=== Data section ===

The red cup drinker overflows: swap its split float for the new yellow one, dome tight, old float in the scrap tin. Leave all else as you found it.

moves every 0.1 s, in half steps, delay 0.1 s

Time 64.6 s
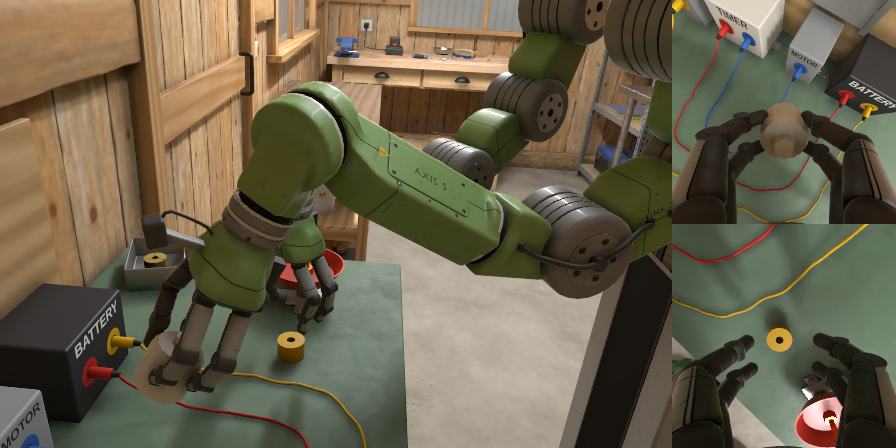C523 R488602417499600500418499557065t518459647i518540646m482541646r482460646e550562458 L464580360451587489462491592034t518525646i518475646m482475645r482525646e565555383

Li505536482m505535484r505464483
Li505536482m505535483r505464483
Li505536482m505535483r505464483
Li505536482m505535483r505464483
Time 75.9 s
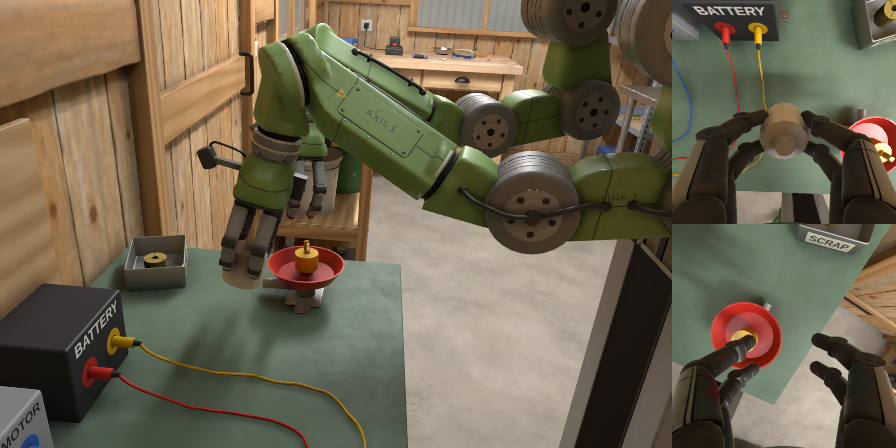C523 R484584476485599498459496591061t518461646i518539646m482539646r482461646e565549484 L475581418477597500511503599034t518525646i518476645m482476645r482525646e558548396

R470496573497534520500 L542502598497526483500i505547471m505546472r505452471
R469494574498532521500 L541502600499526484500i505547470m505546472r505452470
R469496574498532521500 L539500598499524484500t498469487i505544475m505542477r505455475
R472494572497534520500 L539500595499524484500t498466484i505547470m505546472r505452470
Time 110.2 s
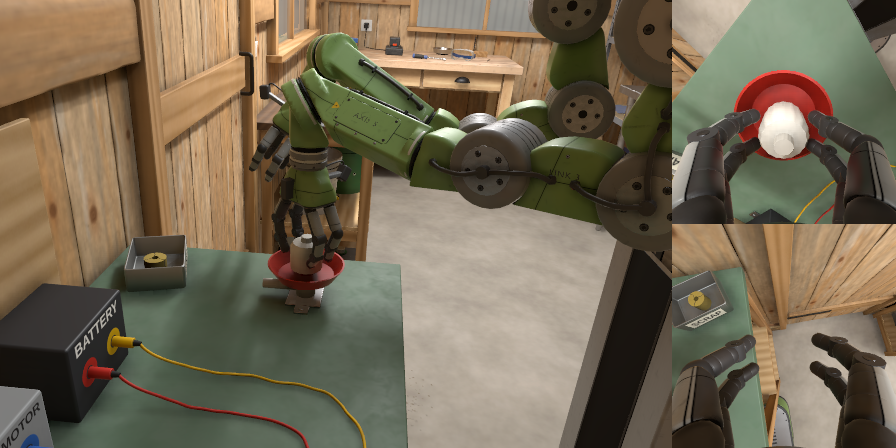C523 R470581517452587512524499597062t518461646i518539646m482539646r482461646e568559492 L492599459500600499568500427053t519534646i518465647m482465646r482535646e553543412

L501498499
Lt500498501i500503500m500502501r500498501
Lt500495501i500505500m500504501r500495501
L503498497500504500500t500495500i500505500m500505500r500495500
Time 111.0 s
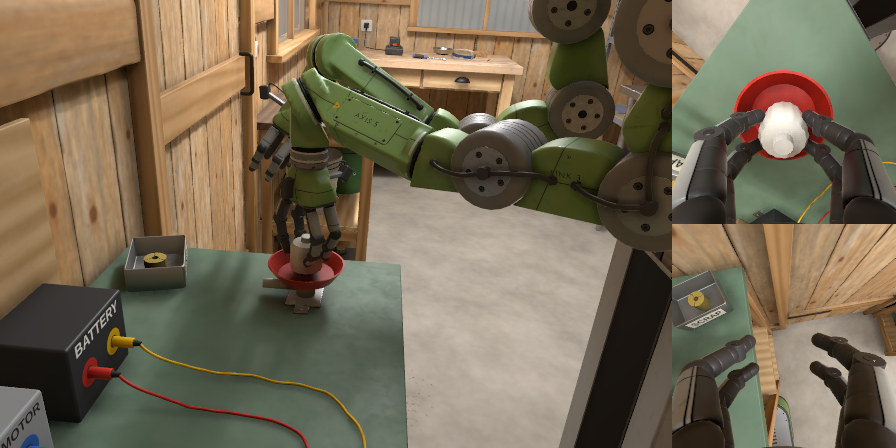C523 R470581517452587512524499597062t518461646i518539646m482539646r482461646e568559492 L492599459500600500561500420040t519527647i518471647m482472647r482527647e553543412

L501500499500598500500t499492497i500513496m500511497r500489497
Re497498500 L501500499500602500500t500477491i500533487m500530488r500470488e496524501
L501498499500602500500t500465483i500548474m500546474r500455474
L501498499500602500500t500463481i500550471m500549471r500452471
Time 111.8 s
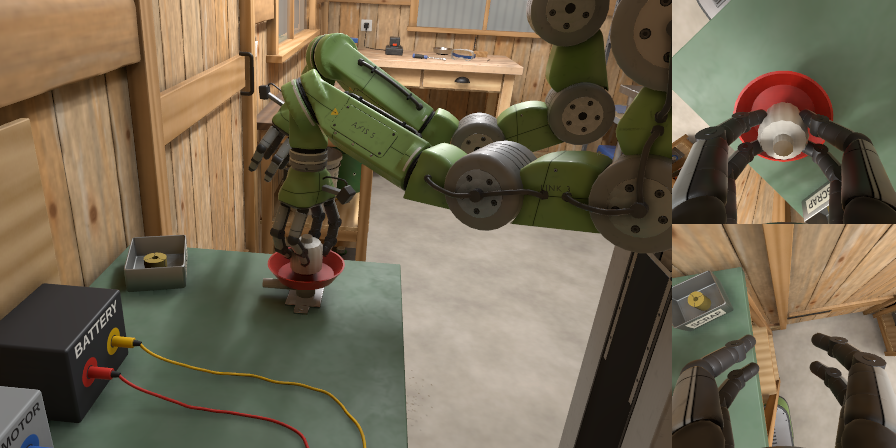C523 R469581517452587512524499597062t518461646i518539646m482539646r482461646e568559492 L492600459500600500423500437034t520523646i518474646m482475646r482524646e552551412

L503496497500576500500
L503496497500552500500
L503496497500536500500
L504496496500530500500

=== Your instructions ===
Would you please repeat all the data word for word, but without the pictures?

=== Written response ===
The red cup drinker overflows: swap its split float for the new yellow one, dome tight, old float in the scrap tin. Leave all else as you found it.

moves every 0.1 s, in half steps, delay 0.1 s

Time 64.6 s
C523 R488602417499600500418499557065t518459647i518540646m482541646r482460646e550562458 L464580360451587489462491592034t518525646i518475646m482475645r482525646e565555383

Li505536482m505535484r505464483
Li505536482m505535483r505464483
Li505536482m505535483r505464483
Li505536482m505535483r505464483
Time 75.9 s
C523 R484584476485599498459496591061t518461646i518539646m482539646r482461646e565549484 L475581418477597500511503599034t518525646i518476645m482476645r482525646e558548396

R470496573497534520500 L542502598497526483500i505547471m505546472r505452471
R469494574498532521500 L541502600499526484500i505547470m505546472r505452470
R469496574498532521500 L539500598499524484500t498469487i505544475m505542477r505455475
R472494572497534520500 L539500595499524484500t498466484i505547470m505546472r505452470
Time 110.2 s
C523 R470581517452587512524499597062t518461646i518539646m482539646r482461646e568559492 L492599459500600499568500427053t519534646i518465647m482465646r482535646e553543412

L501498499
Lt500498501i500503500m500502501r500498501
Lt500495501i500505500m500504501r500495501
L503498497500504500500t500495500i500505500m500505500r500495500
Time 111.0 s
C523 R470581517452587512524499597062t518461646i518539646m482539646r482461646e568559492 L492599459500600500561500420040t519527647i518471647m482472647r482527647e553543412

L501500499500598500500t499492497i500513496m500511497r500489497
Re497498500 L501500499500602500500t500477491i500533487m500530488r500470488e496524501
L501498499500602500500t500465483i500548474m500546474r500455474
L501498499500602500500t500463481i500550471m500549471r500452471
Time 111.8 s
C523 R469581517452587512524499597062t518461646i518539646m482539646r482461646e568559492 L492600459500600500423500437034t520523646i518474646m482475646r482524646e552551412

L503496497500576500500
L503496497500552500500
L503496497500536500500
L504496496500530500500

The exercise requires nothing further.